(3 of 11)
Vadim had created a view of life for himself, a view shared by all his friends, which held that any show of thrift, jealousy or desire for organization and structure was a sign that you were bourgeois. God forbid! "Bourgeois" became the dreaded epithet, as horrifying as betrayal or dishonesty. There were even times when it was suggested that the French Communist Party had bourgeois tendencies ...
I had inherited $150,000 from my mother. At the time, it was a nice sum, something I could fall back on if I stewarded it carefully. Vadim could not comprehend why I hesitated to give him large portions of it so that he could hire a friend to come with us to some vacation spot and work with him on a script. At first I was horrified and said so. But over time I began to feel that I was being petty and stingy. So I gave in. Only years later did I realize that Vadim was a compulsive gambler, that the locations for his films or vacations were often chosen for their proximity to a racetrack or casino. I had no idea that gambling was an addictive disease, as difficult to overcome as alcoholism, anorexia and bulimia. Much of my mother's inheritance was simply gambled away.
Along with thriftiness, jealousy was a major no-no. Why did women make so much fuss about the physical act of intercourse? Just because a husband or wife (though it always seemed to be the husband) had sex with someone else, that didn't represent betrayal--"It's you I love." Vadim would go on and on with his friends about how the sexual revolution of the '60s showed that people were finally beginning to see what they had always known: that middle-class morality needed to be discarded for sexual freedom and open marriage. Maybe he'd smelled it on my skin when we'd first met--that I was malleable and insecure in my sexuality. In any event, I was vulnerable to him and felt that in order to keep him and be a good wife, I had to prove that I was, in fact, the queen of "nonbourgeoisness," the Oscar winner of wildness, generosity and forgiveness.
As time went on, Vadim would fail to come home in the evenings. I'd have dinner ready and he wouldn't show. Often he wouldn't even call. I would usually eat all the food I'd prepared for us, go out and buy pastries and French glace (not nearly as satisfying as our ice cream), devour all of it, throw it all up and collapse into bed exhausted and angry. Sometimes he'd come home around midnight and fall into bed drunk. Sometimes he wouldn't show up till morning. I swallowed my anger (along with the ice cream), never really confronting him about this behavior. I didn't want to seem bourgeois. I didn't think I deserved better.

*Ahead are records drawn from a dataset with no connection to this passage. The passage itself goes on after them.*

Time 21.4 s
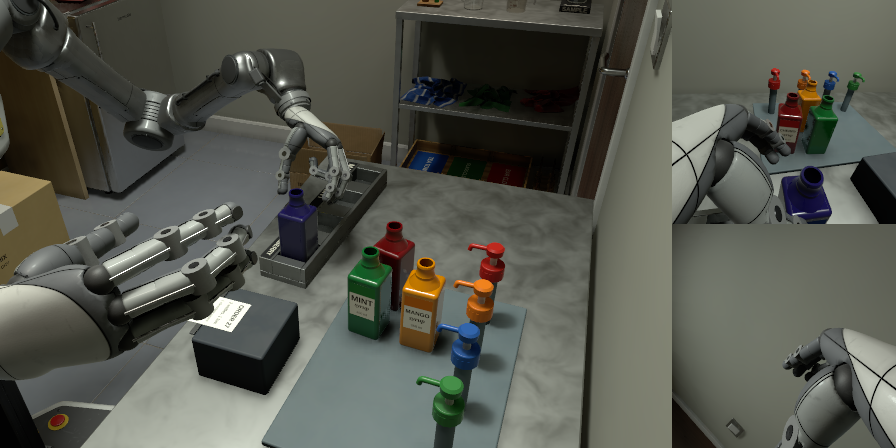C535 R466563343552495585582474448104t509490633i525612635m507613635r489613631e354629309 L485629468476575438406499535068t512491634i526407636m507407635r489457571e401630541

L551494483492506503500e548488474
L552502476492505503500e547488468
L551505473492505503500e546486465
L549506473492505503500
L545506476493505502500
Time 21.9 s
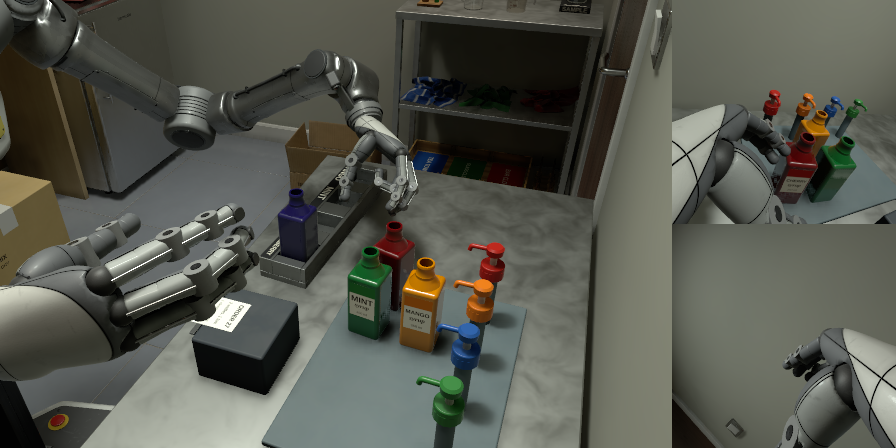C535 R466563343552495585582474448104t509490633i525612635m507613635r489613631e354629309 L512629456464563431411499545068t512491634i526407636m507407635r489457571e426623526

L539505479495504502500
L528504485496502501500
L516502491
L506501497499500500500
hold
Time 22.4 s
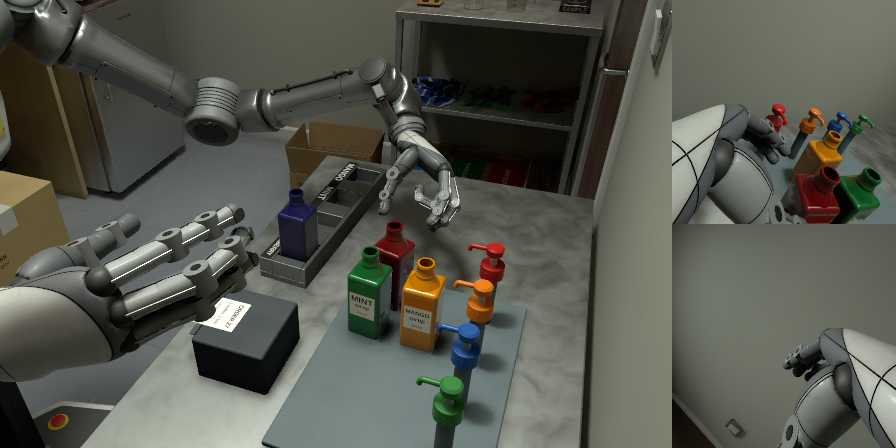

Then one night he brought home a beautiful red-haired woman and took her into our bed with me. She was a high-class call girl employed by the well-known Madame Claude. It never occurred to me to object. I took my cues from him and threw myself into the threesome with the skill and enthusiasm of the actress that I am. If this was what he wanted, this was what I would give him--in spades. As feminist poet Robin Morgan wrote in [Morgan's memoir] Saturday's Child on the subject of threesomes, "If I was facing the avant-garde version of keeping up with the Joneses, by god I'd show 'em."